Ну а наверху были классы, где учили всему на свете – учителя, которых тоже отобрали тщательно и поштучно. Их задача была ясна – вытолкнуть нас на глубину с мелководья. Не только ткнуть носом, но и погрузить с головой – без скидок на возраст и сложность предмета.
Наук было много, они мешались в кучу. В наших головах создавалась каша, в которой мы сами должны были найти свое. Теперь-то я понимаю: во многих теориях нельзя было разобраться, как ни старайся – без сложного математического аппарата, которым нас не рисковали мучить. Но мы все равно старались – с каким-то экзальтированным азартом. Даже порой удивляя преподавателей, видавших виды.

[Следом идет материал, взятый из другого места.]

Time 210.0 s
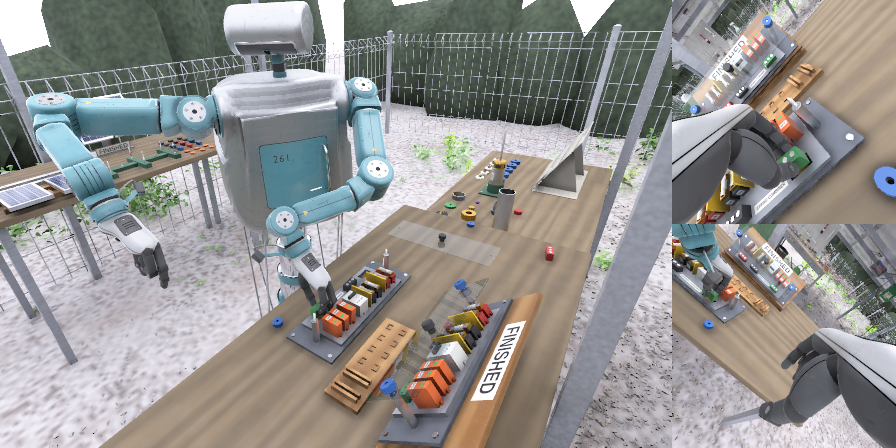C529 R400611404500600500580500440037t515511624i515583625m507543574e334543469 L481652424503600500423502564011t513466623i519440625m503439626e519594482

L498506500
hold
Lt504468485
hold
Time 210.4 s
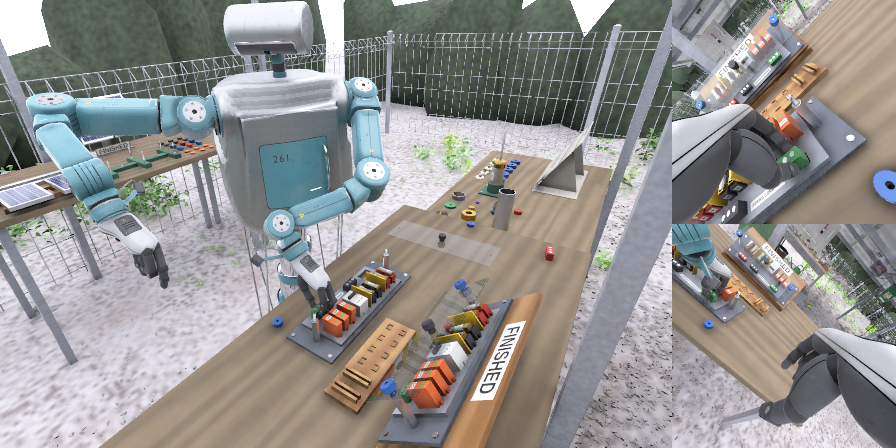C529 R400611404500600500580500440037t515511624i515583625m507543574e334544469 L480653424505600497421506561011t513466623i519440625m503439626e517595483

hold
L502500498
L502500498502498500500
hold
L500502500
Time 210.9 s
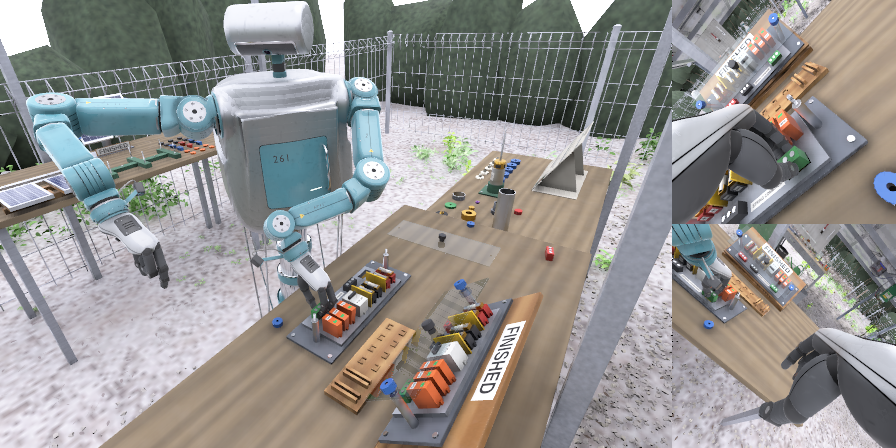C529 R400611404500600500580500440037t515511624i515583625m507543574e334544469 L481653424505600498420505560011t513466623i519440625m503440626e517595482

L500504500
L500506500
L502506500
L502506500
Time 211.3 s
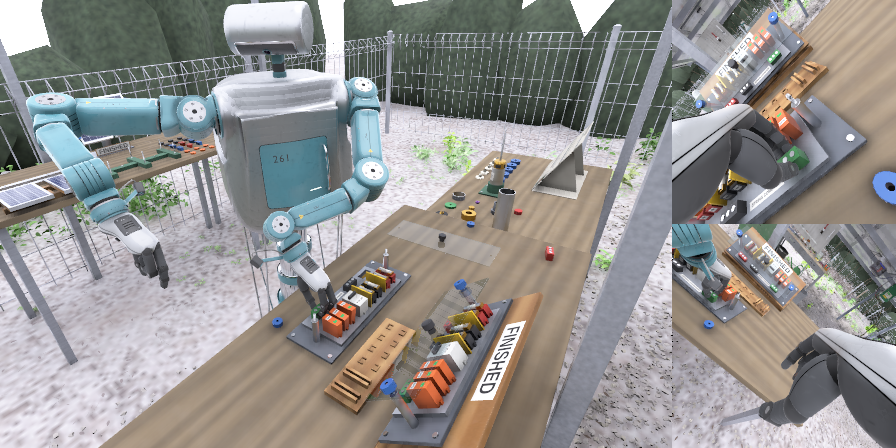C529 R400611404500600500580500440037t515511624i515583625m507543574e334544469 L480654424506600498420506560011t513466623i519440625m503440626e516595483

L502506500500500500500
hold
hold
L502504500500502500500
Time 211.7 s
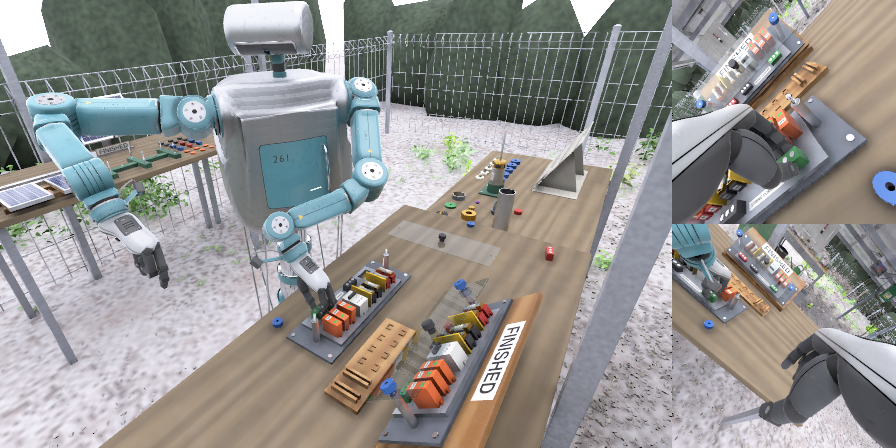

К шестнадцати годам я представлял в деталях массу вещей, не пригодившихся мне впоследствии. Я знал, как происходит синтез рибосом и от чего возникают волны-убийцы, что такое лептоны и барионы, метаболизм и кварк-глюонная плазма. Я мог разъяснить любому принцип Парето и устройство языка Майя, стадии субдукции земной коры, вечную противоречивость отрицания отрицания. С нашим астрофизиком Бредли я обсуждал вполне компетентно свойства пульсаров и нейтронных звезд. Мог рассчитать плотность газа в красных гигантах из далеких галактик. Рисовал в тетрадке световые конусы и искривленные тяготением римановские сферы… Всему уделялось время, ни в чем не давалось поблажки. Каждый из преподавателей считал свою науку главной. Это тоже запало мне в память – как и их лица, их голоса. Их горячечная неприкаянная увлеченность.

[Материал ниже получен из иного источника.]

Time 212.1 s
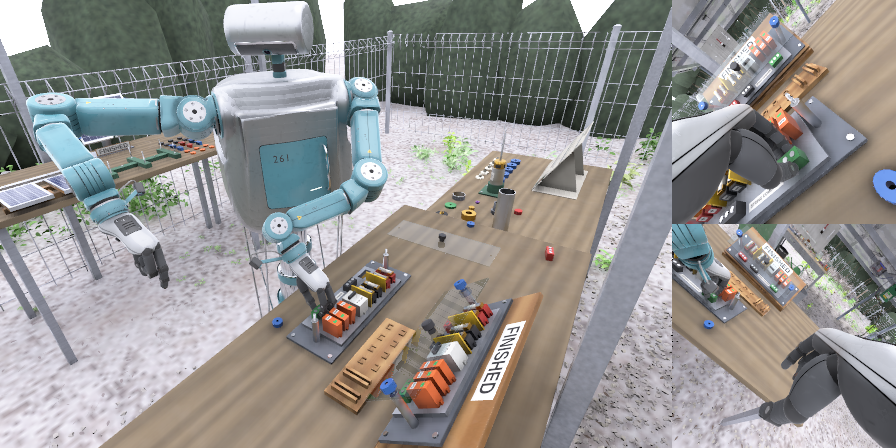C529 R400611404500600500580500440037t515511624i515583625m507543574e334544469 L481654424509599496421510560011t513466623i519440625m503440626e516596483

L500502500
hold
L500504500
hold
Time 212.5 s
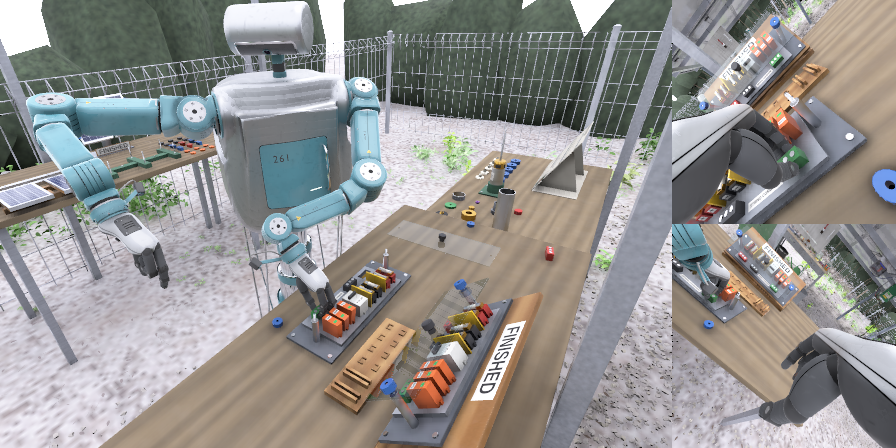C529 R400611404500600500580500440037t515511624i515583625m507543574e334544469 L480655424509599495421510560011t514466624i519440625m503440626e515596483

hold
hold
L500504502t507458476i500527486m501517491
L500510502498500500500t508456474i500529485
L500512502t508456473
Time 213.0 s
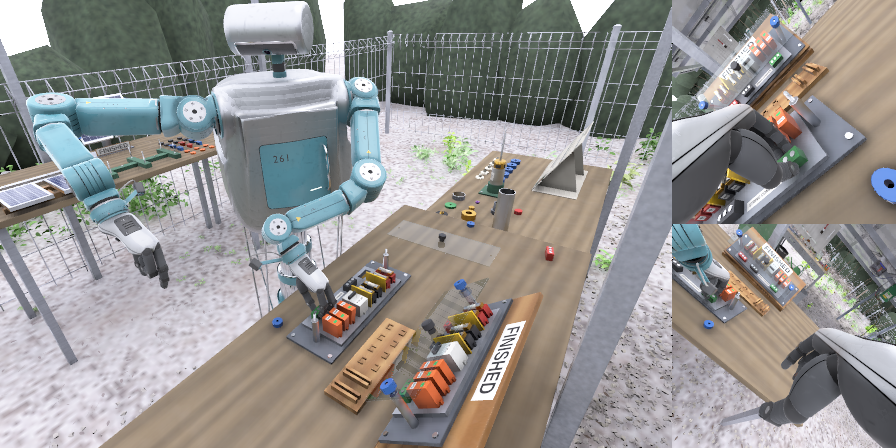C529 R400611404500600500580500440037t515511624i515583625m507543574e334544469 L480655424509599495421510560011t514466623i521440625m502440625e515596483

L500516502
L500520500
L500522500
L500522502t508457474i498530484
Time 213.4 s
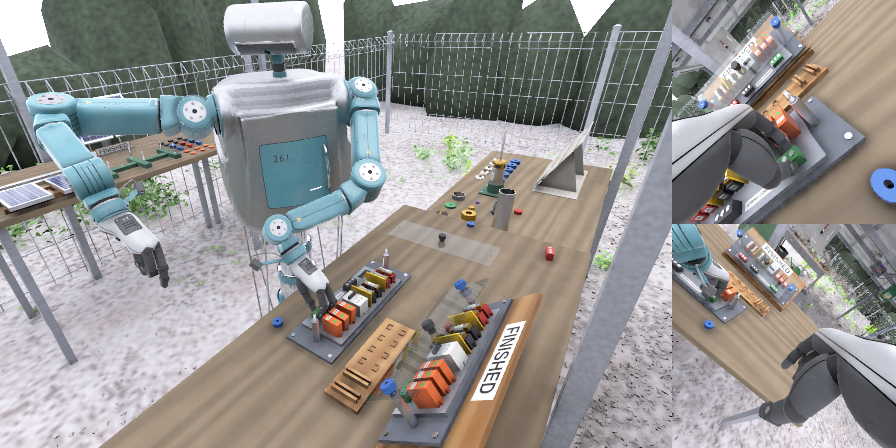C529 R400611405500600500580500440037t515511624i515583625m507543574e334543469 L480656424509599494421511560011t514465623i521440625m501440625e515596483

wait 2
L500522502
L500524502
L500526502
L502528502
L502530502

Некоторые из них дружили с нами. Бывало, мы вместе уходили на берег, бродили по скрипучей гальке, сидели на камнях, обточенных морем. Нас приглашали в гости, поили чаем с невкусными британскими кексами. Они были одиноки – каждый по-своему и все одинаково. Им хотелось делиться с кем-то, и мы подходили как нельзя лучше. С нами они расслаблялись, некоторые чересчур. Мы будто вытягивали их скрытую сущность, приоткрывая забавные вещи. Впрочем, они казались нам чудаками, не более. Нам еще рано было думать о страшном прессинге общественного устройства.
Руководство Пансиона поощряло такие встречи. Быть может, там надеялись, что учителя заменят нам семьи – многие из нас не бывали дома с одиннадцати-двенадцати лет. В целом, мы их уважали – больше, чем своих родителей, оставленных в разных странах. Нам нравилось впитывать их опыт, пусть однобокий, преломленный хитрой линзой. И, при том, нам очень хотелось никогда не стать такими, как они.